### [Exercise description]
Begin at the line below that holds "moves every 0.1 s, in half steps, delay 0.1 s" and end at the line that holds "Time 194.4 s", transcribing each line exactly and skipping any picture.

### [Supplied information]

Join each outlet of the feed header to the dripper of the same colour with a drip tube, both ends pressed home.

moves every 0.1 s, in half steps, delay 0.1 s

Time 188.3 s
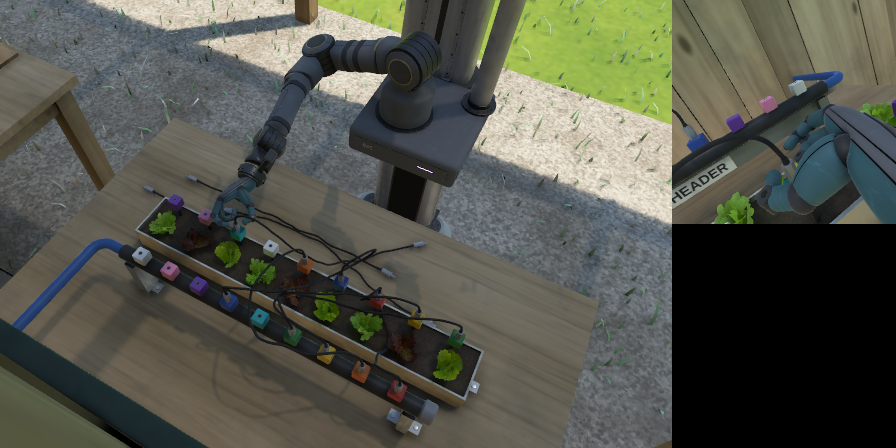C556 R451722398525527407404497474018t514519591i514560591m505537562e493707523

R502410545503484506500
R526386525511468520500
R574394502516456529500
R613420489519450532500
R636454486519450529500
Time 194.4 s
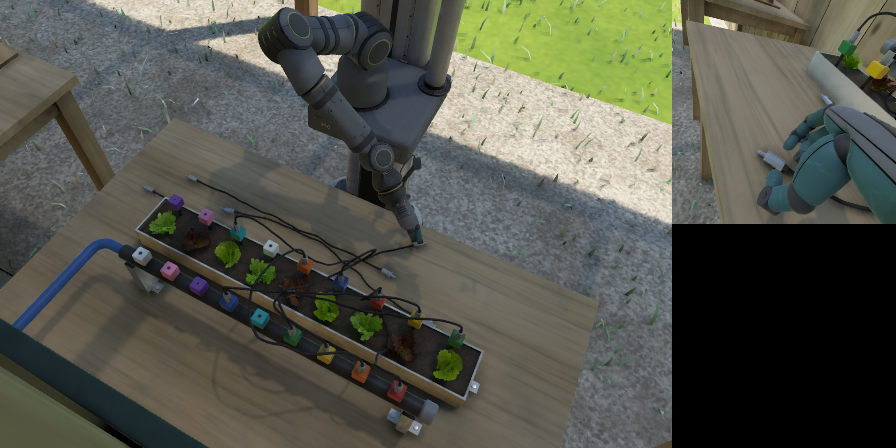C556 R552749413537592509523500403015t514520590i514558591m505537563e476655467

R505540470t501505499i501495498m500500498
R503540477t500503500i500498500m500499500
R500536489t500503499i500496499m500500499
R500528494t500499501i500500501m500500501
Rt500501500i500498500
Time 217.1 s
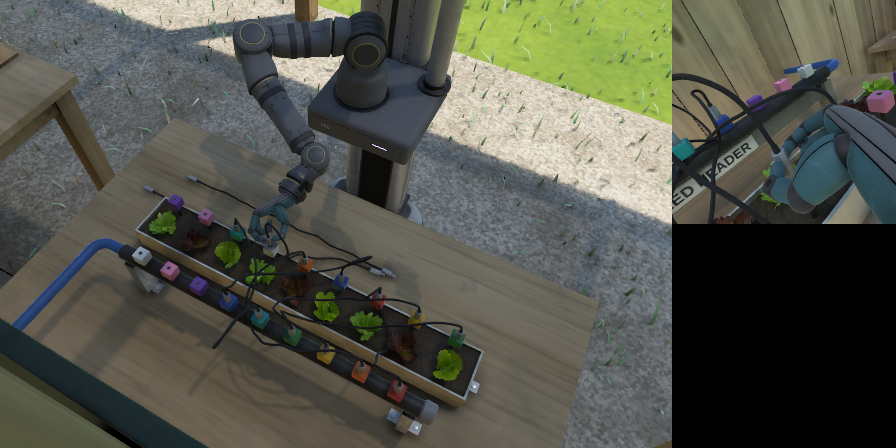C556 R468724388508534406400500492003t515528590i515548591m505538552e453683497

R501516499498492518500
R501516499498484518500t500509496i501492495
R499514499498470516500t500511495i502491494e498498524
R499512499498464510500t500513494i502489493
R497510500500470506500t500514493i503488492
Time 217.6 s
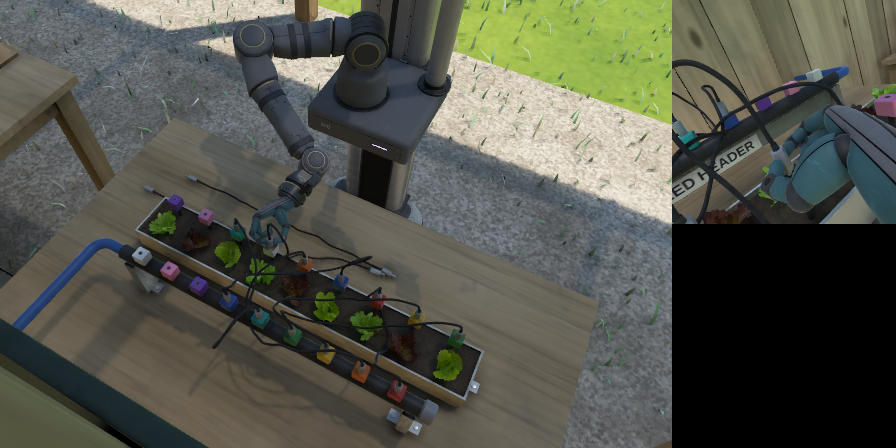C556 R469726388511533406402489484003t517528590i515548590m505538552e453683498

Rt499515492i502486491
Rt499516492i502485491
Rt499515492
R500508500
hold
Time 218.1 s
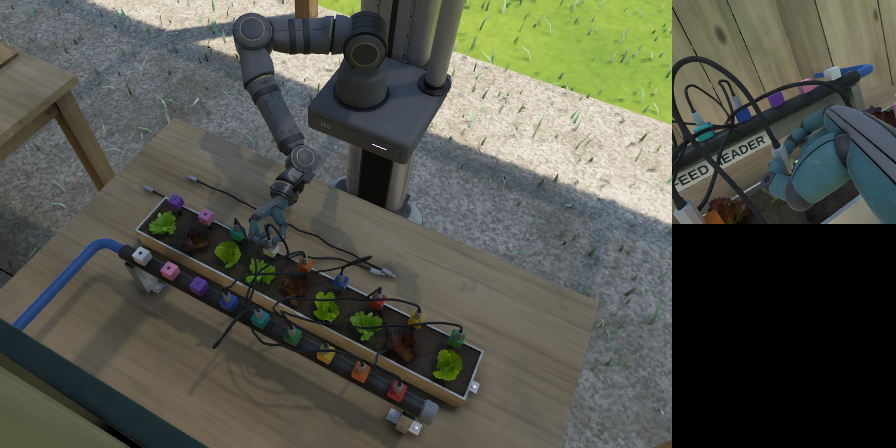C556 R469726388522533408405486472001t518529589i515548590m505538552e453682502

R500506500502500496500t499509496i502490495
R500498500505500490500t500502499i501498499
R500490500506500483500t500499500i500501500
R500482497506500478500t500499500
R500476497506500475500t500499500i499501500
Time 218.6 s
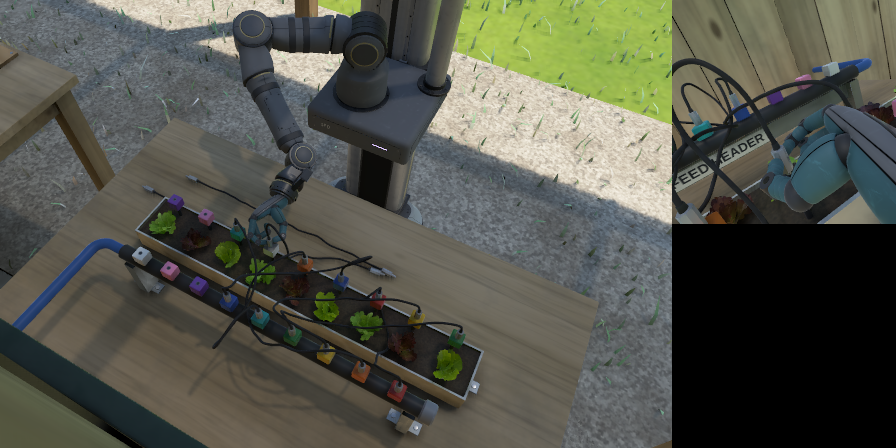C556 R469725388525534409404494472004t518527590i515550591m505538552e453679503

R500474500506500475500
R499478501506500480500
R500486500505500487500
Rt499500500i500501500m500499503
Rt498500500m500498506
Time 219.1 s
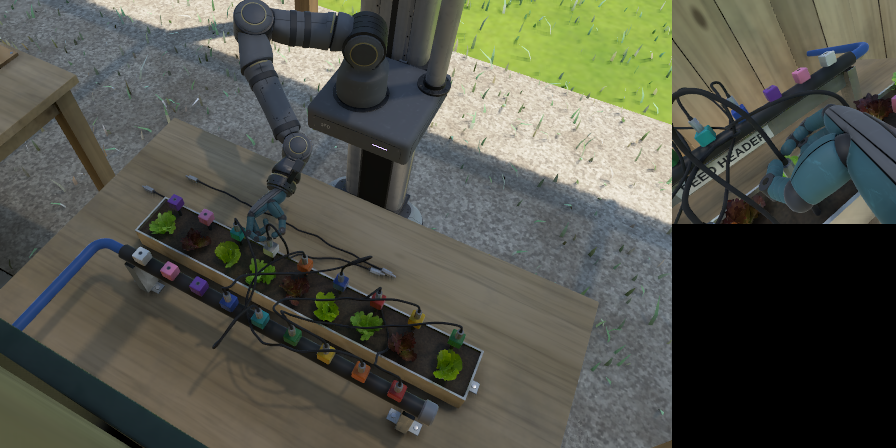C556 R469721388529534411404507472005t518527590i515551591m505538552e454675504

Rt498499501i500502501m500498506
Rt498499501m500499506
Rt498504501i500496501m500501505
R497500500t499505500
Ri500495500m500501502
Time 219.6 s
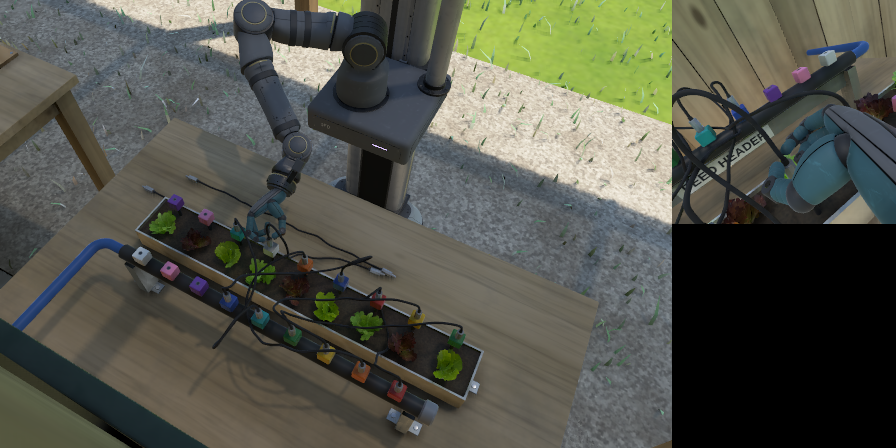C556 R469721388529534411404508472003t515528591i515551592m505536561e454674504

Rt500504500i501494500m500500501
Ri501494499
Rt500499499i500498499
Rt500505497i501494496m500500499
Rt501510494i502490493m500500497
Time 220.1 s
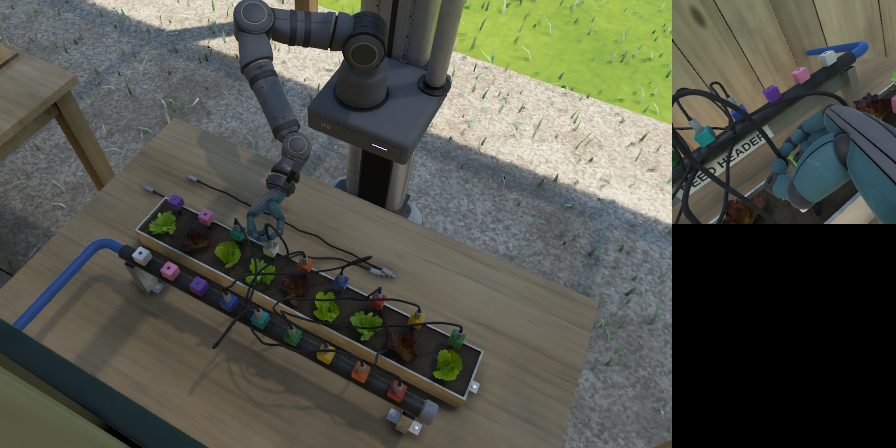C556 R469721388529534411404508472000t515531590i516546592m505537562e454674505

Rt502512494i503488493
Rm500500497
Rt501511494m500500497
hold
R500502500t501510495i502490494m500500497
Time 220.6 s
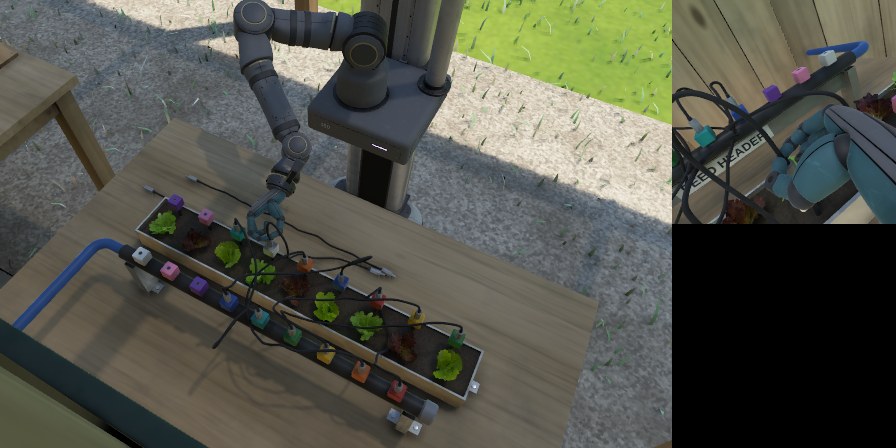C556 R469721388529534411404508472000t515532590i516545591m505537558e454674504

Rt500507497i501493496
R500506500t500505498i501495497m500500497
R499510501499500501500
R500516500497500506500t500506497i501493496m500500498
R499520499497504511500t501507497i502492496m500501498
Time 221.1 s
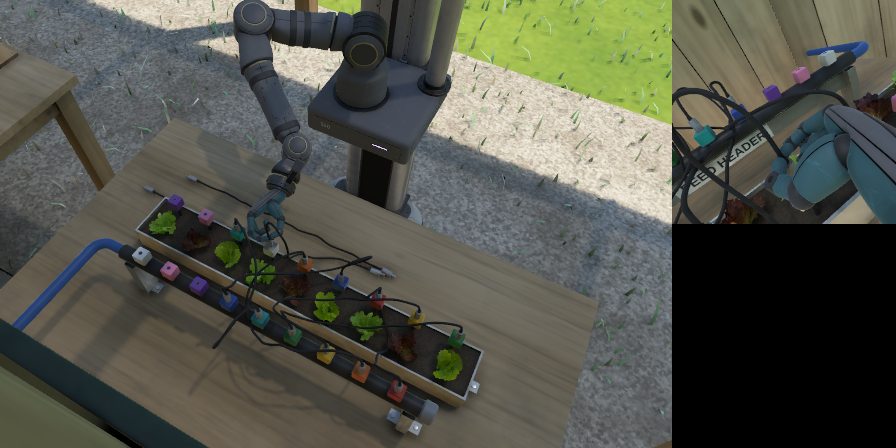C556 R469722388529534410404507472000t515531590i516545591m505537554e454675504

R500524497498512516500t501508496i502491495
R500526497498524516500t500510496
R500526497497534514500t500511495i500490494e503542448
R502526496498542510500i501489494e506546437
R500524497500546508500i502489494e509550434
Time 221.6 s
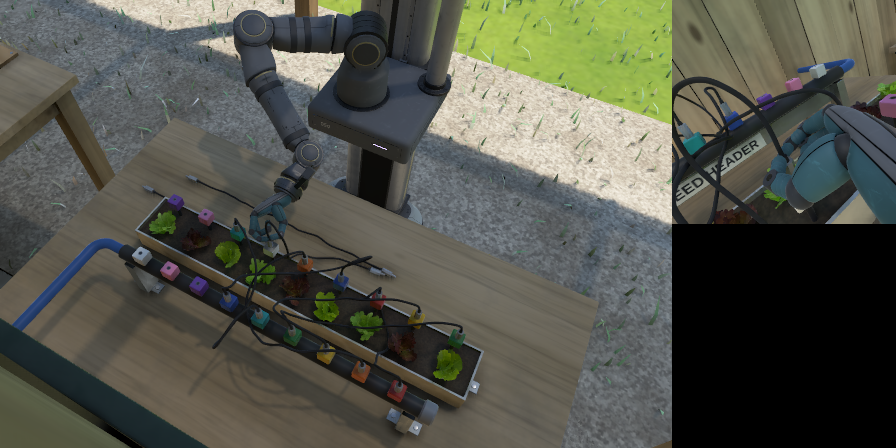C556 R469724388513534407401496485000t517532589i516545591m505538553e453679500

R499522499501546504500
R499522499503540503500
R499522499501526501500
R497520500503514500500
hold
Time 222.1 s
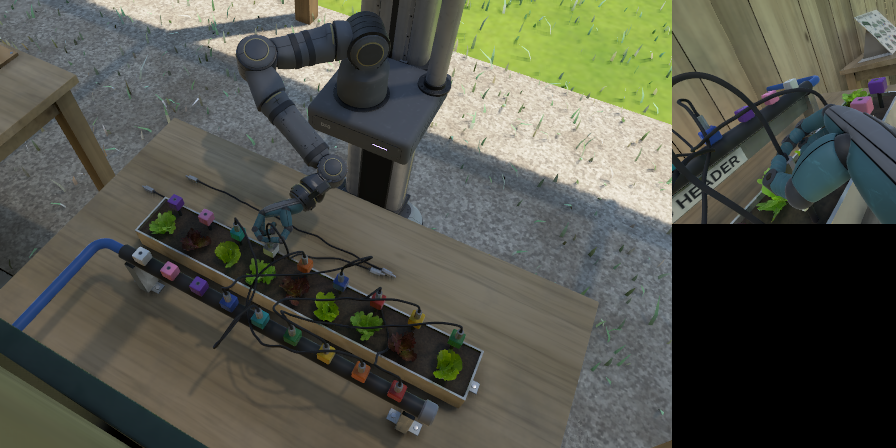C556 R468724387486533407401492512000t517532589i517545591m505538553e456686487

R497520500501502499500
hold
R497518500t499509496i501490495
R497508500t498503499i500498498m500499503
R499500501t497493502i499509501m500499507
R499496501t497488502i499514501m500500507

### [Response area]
moves every 0.1 s, in half steps, delay 0.1 s

Time 188.3 s
C556 R451722398525527407404497474018t514519591i514560591m505537562e493707523

R502410545503484506500
R526386525511468520500
R574394502516456529500
R613420489519450532500
R636454486519450529500
Time 194.4 s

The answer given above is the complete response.